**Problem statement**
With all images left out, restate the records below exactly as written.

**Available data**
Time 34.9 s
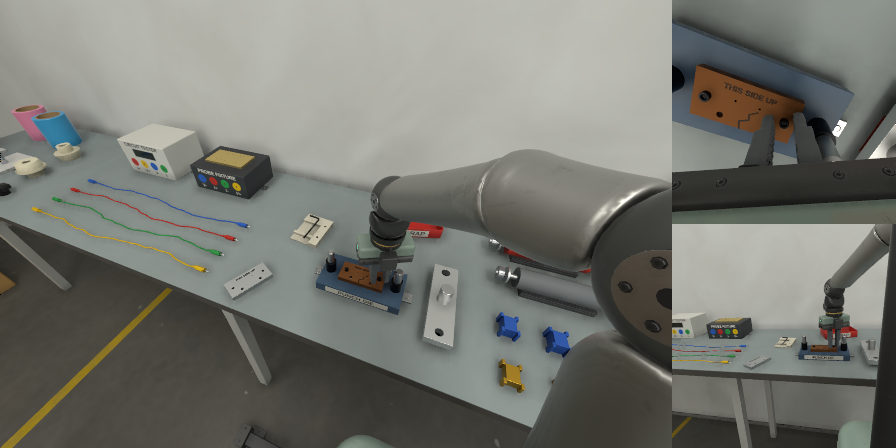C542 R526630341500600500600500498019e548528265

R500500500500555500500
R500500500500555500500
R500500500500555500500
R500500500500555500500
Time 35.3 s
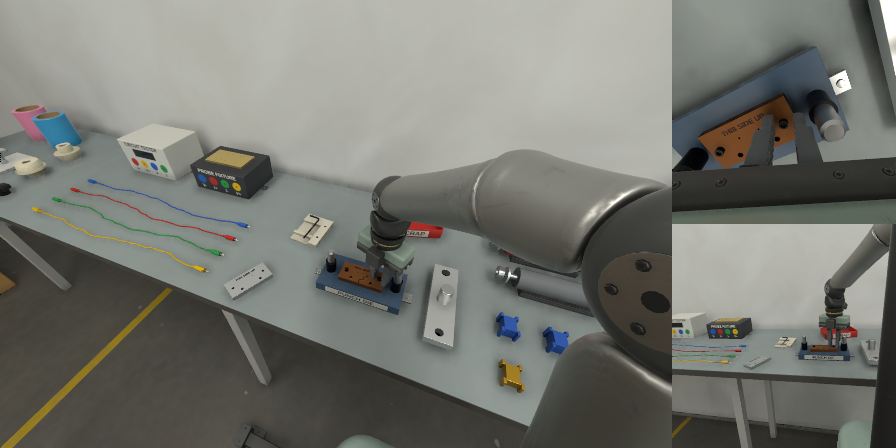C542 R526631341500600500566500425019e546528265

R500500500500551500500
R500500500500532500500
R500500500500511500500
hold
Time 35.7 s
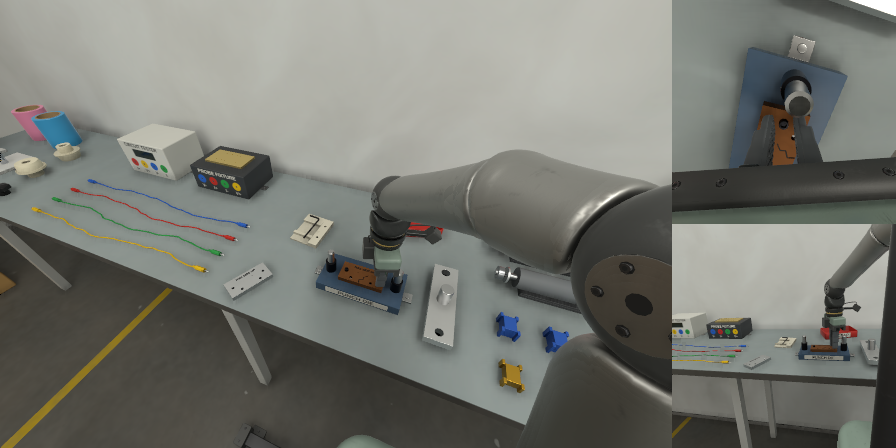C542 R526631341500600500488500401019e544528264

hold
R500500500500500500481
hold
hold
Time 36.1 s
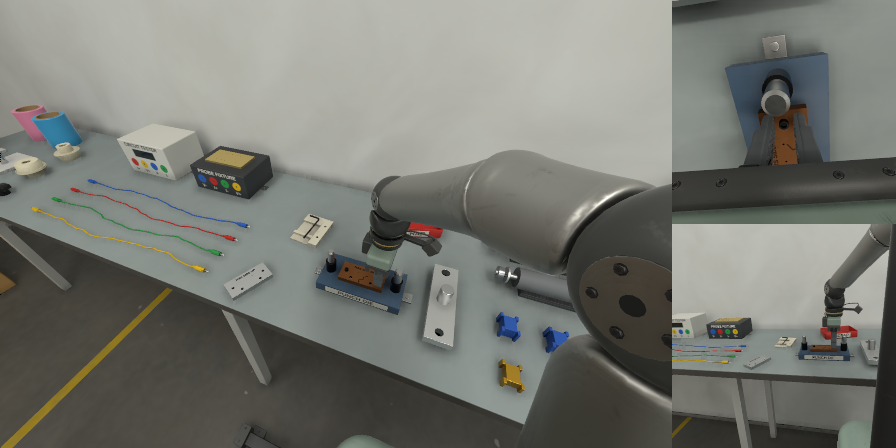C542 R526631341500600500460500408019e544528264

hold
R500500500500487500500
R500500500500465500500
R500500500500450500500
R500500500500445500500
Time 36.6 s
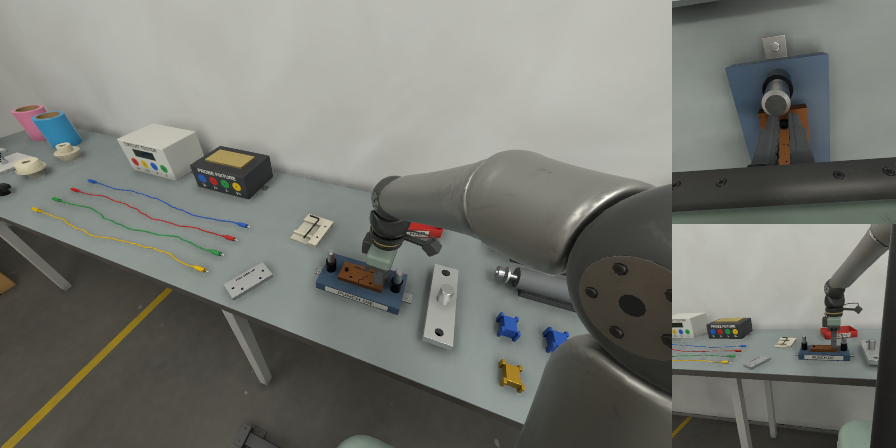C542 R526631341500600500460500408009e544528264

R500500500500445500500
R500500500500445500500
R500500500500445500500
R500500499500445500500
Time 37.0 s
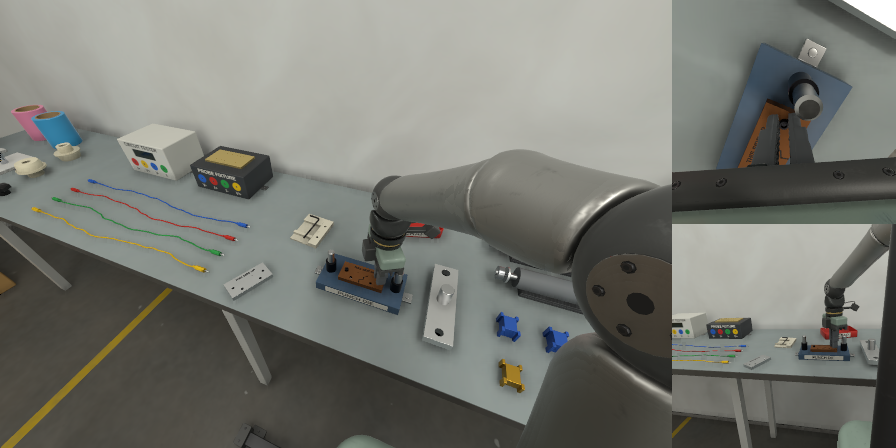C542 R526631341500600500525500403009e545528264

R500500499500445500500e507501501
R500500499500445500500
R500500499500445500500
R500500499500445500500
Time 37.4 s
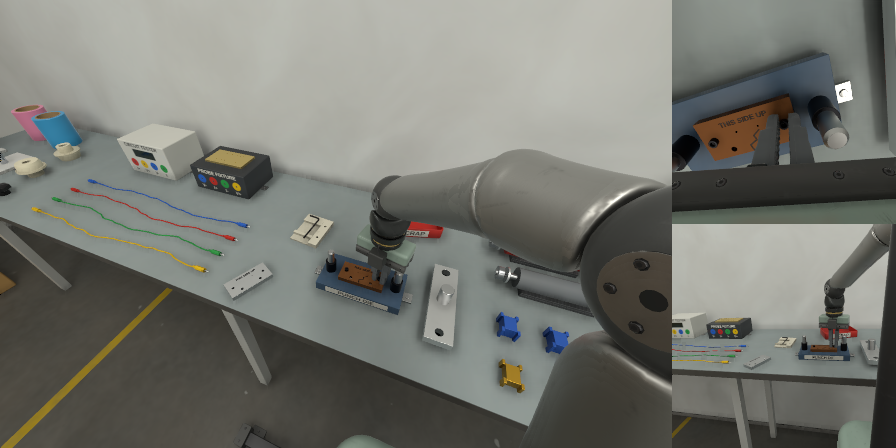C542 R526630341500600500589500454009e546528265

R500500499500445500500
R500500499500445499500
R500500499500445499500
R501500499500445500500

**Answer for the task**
Time 34.9 s
C542 R526630341500600500600500498019e548528265

R500500500500555500500
R500500500500555500500
R500500500500555500500
R500500500500555500500
Time 35.3 s
C542 R526631341500600500566500425019e546528265

R500500500500551500500
R500500500500532500500
R500500500500511500500
hold
Time 35.7 s
C542 R526631341500600500488500401019e544528264

hold
R500500500500500500481
hold
hold
Time 36.1 s
C542 R526631341500600500460500408019e544528264

hold
R500500500500487500500
R500500500500465500500
R500500500500450500500
R500500500500445500500
Time 36.6 s
C542 R526631341500600500460500408009e544528264

R500500500500445500500
R500500500500445500500
R500500500500445500500
R500500499500445500500
Time 37.0 s
C542 R526631341500600500525500403009e545528264

R500500499500445500500e507501501
R500500499500445500500
R500500499500445500500
R500500499500445500500
Time 37.4 s
C542 R526630341500600500589500454009e546528265

R500500499500445500500
R500500499500445499500
R500500499500445499500
R501500499500445500500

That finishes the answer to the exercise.